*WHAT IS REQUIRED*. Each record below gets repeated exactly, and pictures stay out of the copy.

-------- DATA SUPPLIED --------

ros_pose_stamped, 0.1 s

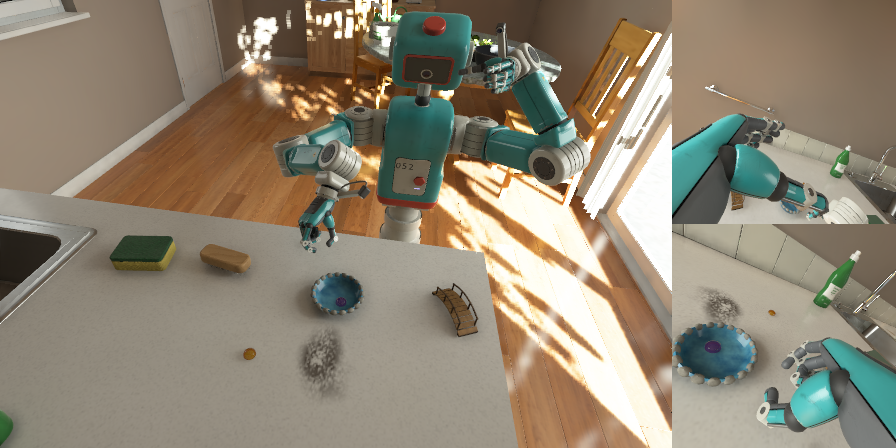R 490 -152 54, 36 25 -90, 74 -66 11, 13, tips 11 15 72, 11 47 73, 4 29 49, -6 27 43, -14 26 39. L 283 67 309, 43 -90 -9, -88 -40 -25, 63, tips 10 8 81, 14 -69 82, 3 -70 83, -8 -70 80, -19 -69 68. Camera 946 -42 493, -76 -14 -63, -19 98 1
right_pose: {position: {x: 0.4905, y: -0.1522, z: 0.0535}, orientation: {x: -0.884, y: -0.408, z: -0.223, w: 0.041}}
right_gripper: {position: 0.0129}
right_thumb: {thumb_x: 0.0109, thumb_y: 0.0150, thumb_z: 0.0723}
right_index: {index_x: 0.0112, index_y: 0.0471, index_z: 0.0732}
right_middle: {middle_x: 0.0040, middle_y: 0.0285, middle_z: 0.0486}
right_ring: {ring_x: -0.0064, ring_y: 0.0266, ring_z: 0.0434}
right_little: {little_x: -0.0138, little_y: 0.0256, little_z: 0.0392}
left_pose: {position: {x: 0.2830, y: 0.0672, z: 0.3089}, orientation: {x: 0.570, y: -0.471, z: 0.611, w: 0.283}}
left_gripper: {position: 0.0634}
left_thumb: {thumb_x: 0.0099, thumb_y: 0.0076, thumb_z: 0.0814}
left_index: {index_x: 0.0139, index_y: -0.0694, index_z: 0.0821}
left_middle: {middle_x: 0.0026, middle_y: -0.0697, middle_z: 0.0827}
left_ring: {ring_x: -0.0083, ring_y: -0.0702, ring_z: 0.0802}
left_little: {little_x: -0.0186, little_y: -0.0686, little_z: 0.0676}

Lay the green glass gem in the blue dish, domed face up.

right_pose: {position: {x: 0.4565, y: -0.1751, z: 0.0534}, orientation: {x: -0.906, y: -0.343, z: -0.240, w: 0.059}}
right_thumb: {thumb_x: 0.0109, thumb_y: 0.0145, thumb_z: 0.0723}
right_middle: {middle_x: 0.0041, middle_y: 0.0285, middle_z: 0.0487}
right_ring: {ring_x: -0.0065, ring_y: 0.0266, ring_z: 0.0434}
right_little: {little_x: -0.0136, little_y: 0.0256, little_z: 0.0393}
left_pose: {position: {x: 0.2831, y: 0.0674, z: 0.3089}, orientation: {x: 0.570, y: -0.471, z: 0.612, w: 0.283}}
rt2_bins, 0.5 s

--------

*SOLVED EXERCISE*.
ros_pose_stamped, 0.1 s

R 490 -152 54, 36 25 -90, 74 -66 11, 13, tips 11 15 72, 11 47 73, 4 29 49, -6 27 43, -14 26 39. L 283 67 309, 43 -90 -9, -88 -40 -25, 63, tips 10 8 81, 14 -69 82, 3 -70 83, -8 -70 80, -19 -69 68. Camera 946 -42 493, -76 -14 -63, -19 98 1
right_pose: {position: {x: 0.4905, y: -0.1522, z: 0.0535}, orientation: {x: -0.884, y: -0.408, z: -0.223, w: 0.041}}
right_gripper: {position: 0.0129}
right_thumb: {thumb_x: 0.0109, thumb_y: 0.0150, thumb_z: 0.0723}
right_index: {index_x: 0.0112, index_y: 0.0471, index_z: 0.0732}
right_middle: {middle_x: 0.0040, middle_y: 0.0285, middle_z: 0.0486}
right_ring: {ring_x: -0.0064, ring_y: 0.0266, ring_z: 0.0434}
right_little: {little_x: -0.0138, little_y: 0.0256, little_z: 0.0392}
left_pose: {position: {x: 0.2830, y: 0.0672, z: 0.3089}, orientation: {x: 0.570, y: -0.471, z: 0.611, w: 0.283}}
left_gripper: {position: 0.0634}
left_thumb: {thumb_x: 0.0099, thumb_y: 0.0076, thumb_z: 0.0814}
left_index: {index_x: 0.0139, index_y: -0.0694, index_z: 0.0821}
left_middle: {middle_x: 0.0026, middle_y: -0.0697, middle_z: 0.0827}
left_ring: {ring_x: -0.0083, ring_y: -0.0702, ring_z: 0.0802}
left_little: {little_x: -0.0186, little_y: -0.0686, little_z: 0.0676}

Lay the green glass gem in the blue dish, domed face up.

right_pose: {position: {x: 0.4565, y: -0.1751, z: 0.0534}, orientation: {x: -0.906, y: -0.343, z: -0.240, w: 0.059}}
right_thumb: {thumb_x: 0.0109, thumb_y: 0.0145, thumb_z: 0.0723}
right_middle: {middle_x: 0.0041, middle_y: 0.0285, middle_z: 0.0487}
right_ring: {ring_x: -0.0065, ring_y: 0.0266, ring_z: 0.0434}
right_little: {little_x: -0.0136, little_y: 0.0256, little_z: 0.0393}
left_pose: {position: {x: 0.2831, y: 0.0674, z: 0.3089}, orientation: {x: 0.570, y: -0.471, z: 0.612, w: 0.283}}
rt2_bins, 0.5 s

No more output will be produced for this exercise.